Most of them must be so scared. They’ve found disease, at the beginning of their lives, that they’ll never be able to wash (or wish) away. You’re visited by baby girls who’ve found out that they’re going to have a baby – they’ll become Mother before the Woman in them ever got a chance to wake up on her own. I’ll bet in so many cases you’re the first really good Mother (they wouldn’t know it, because you’re MY mom and only Nathan and me really get how amazing you are) they’ve ever seen. And you have them for so little time. Half an hour, maybe? You must have had some who were abandoned by their support systems when the news came out. I wonder what you must say to someone who has lost everyone else in the gaining of their new little one.

I’ve thought about the humiliation endured already by your patients. You must see victims of abuse. You must have the terrible job of examining victims of abuse, which must be another kind of hell for them. I wonder if you’re the first person who has touched them with care, and love. Dignity. You speak to the most embarrassed of all humans – teens – about the most embarrassing topics known to anyone. I’ll bet you’re the first person to have The Talk with some of these kiddos – overdue by years and years. I’ve heard you discussing difficult topics with people – the death of their loved ones, their own imminent passing, talking people gently through their own physical conundrums when they didn’t understand their own doctors or don’t have one, confronting, sympathizing, challenging, questioning, and most of all comforting, comforting, comforting. You’ve got to be one of the most well-suited people on the planet to have around when kids at your clinic need a listening ear. You must weep for them. With them, sometimes, maybe. I’ll bet on that one, too. Maybe you’re the first adult they’ve seen cry for the pain they keep in their hearts.

When I summarize from my own imagination all that you must see to, person to person, you embody that which these young people should have had already.

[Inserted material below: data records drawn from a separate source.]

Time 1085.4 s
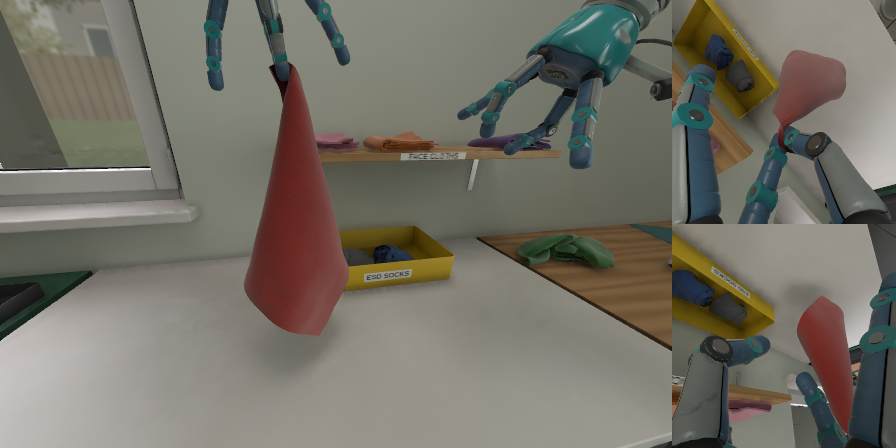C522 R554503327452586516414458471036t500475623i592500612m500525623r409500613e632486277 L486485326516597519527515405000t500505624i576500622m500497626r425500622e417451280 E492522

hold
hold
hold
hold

They should have had attentive parents, who watched them, knew their habits, knew what they loved and hated, what made them laugh or feel bad. What kind of people they got along with, and who bedeviled them. They should have had a woman nearby to teach them about their bodies – how things work, how things feel, what to expect, and what to do when things go wrong. They should have had a host of adults around making them feel safe, listening to them, interested in them, honest with them and treasuring their honesty in return. They should have grown up knowing that they could and would do the right thing, and that their family and friends would love and respect them when they didn’t, no matter what. You see the paupers who should have been millionaires. You get wan, squashed dandelions who should have lived like your roses, drowning in love.

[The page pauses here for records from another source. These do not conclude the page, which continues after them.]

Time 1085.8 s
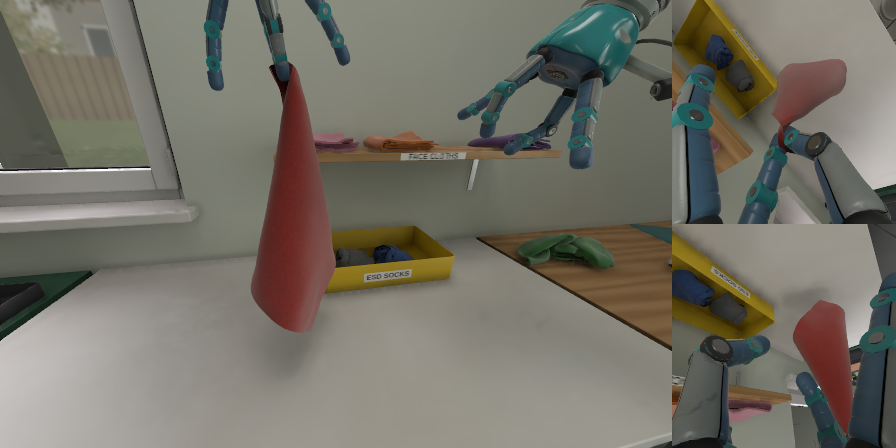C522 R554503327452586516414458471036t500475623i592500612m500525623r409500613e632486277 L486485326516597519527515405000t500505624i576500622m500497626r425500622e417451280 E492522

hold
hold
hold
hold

Your dandelions don’t know what I know. In the tiny moment they have with you, they have You – all of you – Healer, Friend, Confidante, Guide, Teacher, Mother. For that moment they have the love and regard of a truly brilliant woman who would give her life for them; who would, if you could, turn back time and give them the lifetime of love that they deserve. Remember that they will remember you. Whatever happens in their new life, they knew a lady who took their despair and confusion and gave them a Plan. Touched and treated their bodies and souls as the incalculably precious things that they are. Along with their folder of papers and bag of samples, they carry the memory of a wonderful person who believed them to be a wonderful person too, and that will change who they are forever.